The first requirement excludes services like Dropbox and Google Drive from the search. The second requirement excludes closed-source software that claim to have E2EE (e.g. Arq, Backblaze).

In the end, I decided to learn how to use BorgBackup. BorgBackup (or Borg) is an open source “deduplicating archiver with compression and encryption”. This project has many contributors and turned 10 years old in March 2020. Borg has also been called the “holy grail of backups”; this definitely intrigued me.

There are many good articles describing how Borg works and how to use it, so I won’t focus on that (but I will link to these articles in the process). Instead, this article is a compilation of notes that I took while setting up and automating Borg on macOS Catalina.


FYI this article was written using macOS Catalina 10.15.5 and borg 1.1.13.

Hosting

I decided to go with Hetzner Storage Box since it comes with Borg support. In this case there is no need to worry about setting up Borg server, only the client on the local machine. The only thing that needs to be done on the server is adding the local machine SSH public key to ~/.ssh/authorized_keys on the server. Storage Boxes use RAID which is great since Borg does not add redundancy to deal with hardware malfunction.
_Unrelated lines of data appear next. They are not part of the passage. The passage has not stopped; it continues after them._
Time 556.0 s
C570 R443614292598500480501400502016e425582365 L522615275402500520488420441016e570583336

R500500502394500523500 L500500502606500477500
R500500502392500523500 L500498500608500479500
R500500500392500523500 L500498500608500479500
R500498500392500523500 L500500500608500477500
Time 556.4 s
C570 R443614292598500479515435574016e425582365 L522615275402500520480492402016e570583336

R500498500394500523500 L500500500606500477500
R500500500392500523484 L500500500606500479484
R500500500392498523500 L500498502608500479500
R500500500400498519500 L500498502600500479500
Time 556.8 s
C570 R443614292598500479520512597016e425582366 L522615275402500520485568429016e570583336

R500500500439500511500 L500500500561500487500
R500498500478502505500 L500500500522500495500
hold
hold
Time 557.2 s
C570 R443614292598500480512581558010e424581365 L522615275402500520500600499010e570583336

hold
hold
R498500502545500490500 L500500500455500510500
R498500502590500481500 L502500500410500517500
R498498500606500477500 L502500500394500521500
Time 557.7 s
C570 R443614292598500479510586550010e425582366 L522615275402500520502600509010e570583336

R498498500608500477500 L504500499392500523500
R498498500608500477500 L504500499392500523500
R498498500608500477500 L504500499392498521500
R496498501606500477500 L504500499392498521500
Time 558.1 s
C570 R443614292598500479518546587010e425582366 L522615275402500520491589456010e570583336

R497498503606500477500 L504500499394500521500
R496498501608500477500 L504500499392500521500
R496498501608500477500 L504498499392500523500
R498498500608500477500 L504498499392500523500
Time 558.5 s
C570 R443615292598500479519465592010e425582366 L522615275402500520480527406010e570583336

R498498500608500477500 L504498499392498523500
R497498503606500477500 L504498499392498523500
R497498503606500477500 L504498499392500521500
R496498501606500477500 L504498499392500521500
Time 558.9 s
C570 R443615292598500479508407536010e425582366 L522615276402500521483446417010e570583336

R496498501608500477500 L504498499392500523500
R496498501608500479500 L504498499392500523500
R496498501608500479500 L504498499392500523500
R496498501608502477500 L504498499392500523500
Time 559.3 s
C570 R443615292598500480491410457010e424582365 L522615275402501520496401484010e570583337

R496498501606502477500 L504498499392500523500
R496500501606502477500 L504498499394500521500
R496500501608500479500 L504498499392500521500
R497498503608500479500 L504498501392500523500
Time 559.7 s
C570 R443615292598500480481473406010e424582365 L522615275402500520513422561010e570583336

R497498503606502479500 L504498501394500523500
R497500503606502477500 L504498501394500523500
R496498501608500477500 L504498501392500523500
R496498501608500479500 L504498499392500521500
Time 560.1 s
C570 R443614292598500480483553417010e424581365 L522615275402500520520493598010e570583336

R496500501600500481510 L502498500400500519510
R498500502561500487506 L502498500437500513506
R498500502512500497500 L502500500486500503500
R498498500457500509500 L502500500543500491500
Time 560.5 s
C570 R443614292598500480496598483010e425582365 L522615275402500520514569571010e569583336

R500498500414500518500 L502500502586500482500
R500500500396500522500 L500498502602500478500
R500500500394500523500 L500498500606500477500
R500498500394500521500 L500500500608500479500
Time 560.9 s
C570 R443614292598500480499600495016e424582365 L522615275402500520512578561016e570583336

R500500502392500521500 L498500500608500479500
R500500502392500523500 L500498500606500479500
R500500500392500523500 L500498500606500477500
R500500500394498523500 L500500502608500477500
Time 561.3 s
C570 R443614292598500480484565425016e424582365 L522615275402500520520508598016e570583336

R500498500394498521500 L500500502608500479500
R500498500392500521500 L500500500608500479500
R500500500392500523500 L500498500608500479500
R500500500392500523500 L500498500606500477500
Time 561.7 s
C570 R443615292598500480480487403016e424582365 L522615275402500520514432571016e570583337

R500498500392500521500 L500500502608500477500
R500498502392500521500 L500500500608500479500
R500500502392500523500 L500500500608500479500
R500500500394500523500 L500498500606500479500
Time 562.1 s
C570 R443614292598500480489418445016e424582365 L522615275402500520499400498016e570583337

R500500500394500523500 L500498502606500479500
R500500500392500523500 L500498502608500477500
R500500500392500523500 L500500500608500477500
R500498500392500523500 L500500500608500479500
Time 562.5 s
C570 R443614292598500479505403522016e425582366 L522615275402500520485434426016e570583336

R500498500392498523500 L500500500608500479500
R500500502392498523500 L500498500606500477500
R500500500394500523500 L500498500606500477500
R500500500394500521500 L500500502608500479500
In general, any VPS hosting would work; you just need to make sure that both the client and the server have Borg installed.

Installation

There is a Brew cask for Borg so installation on macOS is simple:

brew cask install borgbackup

For the server, there are distribution packages available for most common Linux and BSD distros.

Remote backup setup

Repo initialization

Before a backup can be made a repository has to be initialized. The main decision that has to be made at this point is encryption key mode selection (this cannot be changed later).

Borg offers 4 options for authenticated encryption with associated data (AEAD):

All 4 options use AES-256-CTR for encryption.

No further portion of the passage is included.